Abstract
Background
Ischaemic heart disease (IHD) is a complex disease due to the combination of environmental and genetic factors. Mutations in the MEF2A gene have recently been reported in patients with IHD. In particular, a 21 base pair deletion (Δ7aa) in the MEF2A gene was identified in a family with an autosomal dominant pattern of inheritance of IHD. We investigated this region of the MEF2A gene using an Irish family-based study, where affected individuals had early-onset IHD.
Methods
A total of 1494 individuals from 580 families were included (800 discordant sib-pairs and 64 parent-child trios). The Δ7aa region of the MEF2A gene was investigated based on amplicon size.
Results
The Δ7aa mutation was not detected in any individual. Variation in the number of CAG (glutamate) and CCG (proline) residues was detected in a nearby region. However, this was not found to be associated with IHD.
Conclusion
The Δ7aa mutation was not detected in any individual within the study population and is unlikely to play a significant role in the development of IHD in Ireland. Using family-based tests of association the number of tri-nucleotide repeats in a nearby region of the MEF2A gene was not associated with IHD in our study group.
Background
The search for novel polymorphisms that increase the likelihood of IHD has recently led to the discovery of a potentially important role of the myocyte enhancing factor 2A gene (MEF2A). In 2003, Wang and colleagues [1] reported that they had identified a 21 base pair (bp) deletion (Δ7aa) of the MEF2A gene in a family with IHD, where the disease appeared to have an autosomal dominant pattern of inheritance. Subsequent investigation by the same research group revealed 3 further mutations in a separate part of the MEF2A gene. These authors suggest that mutations in the MEF2A gene may play a substantial role in the development of IHD.

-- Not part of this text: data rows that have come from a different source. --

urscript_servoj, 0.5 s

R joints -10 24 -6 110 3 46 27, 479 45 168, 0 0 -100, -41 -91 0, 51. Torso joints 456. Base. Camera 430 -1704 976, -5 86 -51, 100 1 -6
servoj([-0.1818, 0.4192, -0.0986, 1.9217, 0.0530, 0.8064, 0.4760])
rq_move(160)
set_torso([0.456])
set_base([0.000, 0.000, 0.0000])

Attempts to confirm this association to date have not been successful in case-control studies in both a Canadian [3] and, more recently, a Japanese population [4]. We sought to investigate the role of the Δ7aa mutation in a large family based study of patients with early-onset IHD in Ireland.
Methods
Subjects
Recruitment of the study population took place between August 1999 and October 2004. The inclusion criteria are described in detail in a previous publication [5]. Briefly, individuals were Caucasian with all four grandparents born in Ireland. Each family was required to have at least one family member affected with proven premature IHD (disease onset ≤ 55 years for males and ≤ 60 years for females) and at least one unaffected sibling and/or both parents surviving. Proven IHD was defined by one or more of the following: previous myocardial infarction (MI), previous unstable angina (typical chest pain with dynamic ECG changes or minor elevation of cardiac markers) or stable angina with angiographic evidence of obstructive coronary disease (>70% stenosis). Unaffected siblings were required to be 3 years older than the affected sibling at age of diagnosis of IHD and have no evidence of previous IHD using the "Rose chest pain on effort and possible infarction questionnaire" [6] and a standard 12 lead electrocardiogram independently coded using the "Minnesota code" [7].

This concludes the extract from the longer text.